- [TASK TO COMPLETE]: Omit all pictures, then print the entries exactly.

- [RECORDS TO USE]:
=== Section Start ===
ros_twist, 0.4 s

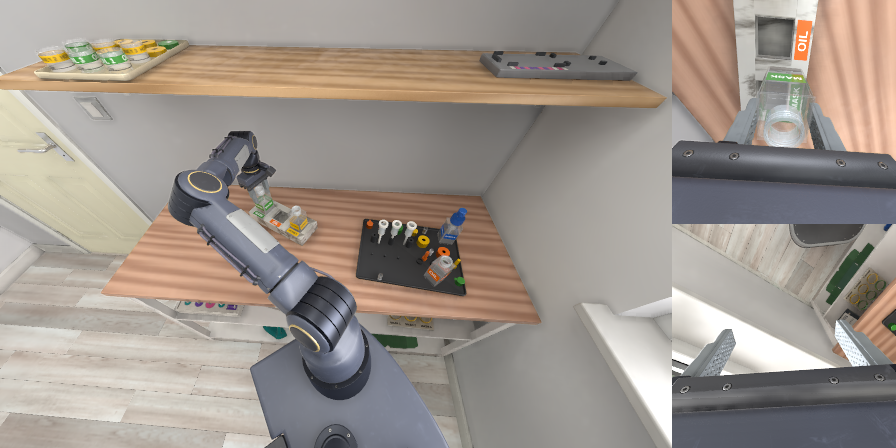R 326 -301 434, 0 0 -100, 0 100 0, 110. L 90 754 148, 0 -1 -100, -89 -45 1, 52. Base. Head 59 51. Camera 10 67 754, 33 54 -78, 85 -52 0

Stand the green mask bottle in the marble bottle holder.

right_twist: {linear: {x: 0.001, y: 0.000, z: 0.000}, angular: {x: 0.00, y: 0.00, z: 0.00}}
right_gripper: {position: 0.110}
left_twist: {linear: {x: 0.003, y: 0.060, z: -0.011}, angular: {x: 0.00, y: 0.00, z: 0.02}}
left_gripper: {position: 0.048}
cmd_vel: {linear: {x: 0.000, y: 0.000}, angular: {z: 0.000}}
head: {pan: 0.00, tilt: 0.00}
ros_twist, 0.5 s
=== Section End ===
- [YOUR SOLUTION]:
ros_twist, 0.4 s

R 326 -301 434, 0 0 -100, 0 100 0, 110. L 90 754 148, 0 -1 -100, -89 -45 1, 52. Base. Head 59 51. Camera 10 67 754, 33 54 -78, 85 -52 0

Stand the green mask bottle in the marble bottle holder.

right_twist: {linear: {x: 0.001, y: 0.000, z: 0.000}, angular: {x: 0.00, y: 0.00, z: 0.00}}
right_gripper: {position: 0.110}
left_twist: {linear: {x: 0.003, y: 0.060, z: -0.011}, angular: {x: 0.00, y: 0.00, z: 0.02}}
left_gripper: {position: 0.048}
cmd_vel: {linear: {x: 0.000, y: 0.000}, angular: {z: 0.000}}
head: {pan: 0.00, tilt: 0.00}
ros_twist, 0.5 s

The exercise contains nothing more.